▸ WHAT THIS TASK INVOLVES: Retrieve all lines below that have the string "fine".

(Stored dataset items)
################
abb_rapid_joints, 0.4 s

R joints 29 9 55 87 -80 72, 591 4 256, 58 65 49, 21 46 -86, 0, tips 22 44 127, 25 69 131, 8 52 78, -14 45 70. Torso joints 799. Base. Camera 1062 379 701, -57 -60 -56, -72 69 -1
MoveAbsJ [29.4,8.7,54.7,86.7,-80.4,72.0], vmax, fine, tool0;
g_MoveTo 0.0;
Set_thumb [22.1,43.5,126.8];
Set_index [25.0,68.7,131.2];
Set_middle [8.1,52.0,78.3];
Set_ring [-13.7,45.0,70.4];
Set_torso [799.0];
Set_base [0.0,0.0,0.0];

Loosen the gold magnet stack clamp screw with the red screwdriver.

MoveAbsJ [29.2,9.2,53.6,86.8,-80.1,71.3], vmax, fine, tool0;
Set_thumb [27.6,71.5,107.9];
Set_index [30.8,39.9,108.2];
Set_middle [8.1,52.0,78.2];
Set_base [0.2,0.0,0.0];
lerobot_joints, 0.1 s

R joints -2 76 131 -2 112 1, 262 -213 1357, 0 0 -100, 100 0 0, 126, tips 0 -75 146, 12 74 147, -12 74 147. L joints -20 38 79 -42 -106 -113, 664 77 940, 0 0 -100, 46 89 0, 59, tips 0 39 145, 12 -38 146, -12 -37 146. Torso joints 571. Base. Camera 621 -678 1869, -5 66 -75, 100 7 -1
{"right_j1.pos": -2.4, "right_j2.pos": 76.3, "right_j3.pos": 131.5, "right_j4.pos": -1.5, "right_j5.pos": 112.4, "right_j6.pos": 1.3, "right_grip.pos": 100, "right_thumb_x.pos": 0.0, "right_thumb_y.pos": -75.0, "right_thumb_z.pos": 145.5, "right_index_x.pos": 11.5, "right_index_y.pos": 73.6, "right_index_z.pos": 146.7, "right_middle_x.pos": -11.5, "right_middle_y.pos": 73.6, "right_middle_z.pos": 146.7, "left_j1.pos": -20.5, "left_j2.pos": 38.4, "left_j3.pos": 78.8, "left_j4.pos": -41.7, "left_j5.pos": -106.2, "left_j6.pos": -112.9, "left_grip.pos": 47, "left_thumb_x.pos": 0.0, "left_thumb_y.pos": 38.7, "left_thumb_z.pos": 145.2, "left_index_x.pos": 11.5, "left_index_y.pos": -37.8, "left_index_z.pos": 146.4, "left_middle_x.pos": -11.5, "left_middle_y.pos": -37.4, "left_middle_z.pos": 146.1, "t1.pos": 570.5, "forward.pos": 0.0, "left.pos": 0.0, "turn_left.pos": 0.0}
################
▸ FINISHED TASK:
MoveAbsJ [29.4,8.7,54.7,86.7,-80.4,72.0], vmax, fine, tool0;
MoveAbsJ [29.2,9.2,53.6,86.8,-80.1,71.3], vmax, fine, tool0;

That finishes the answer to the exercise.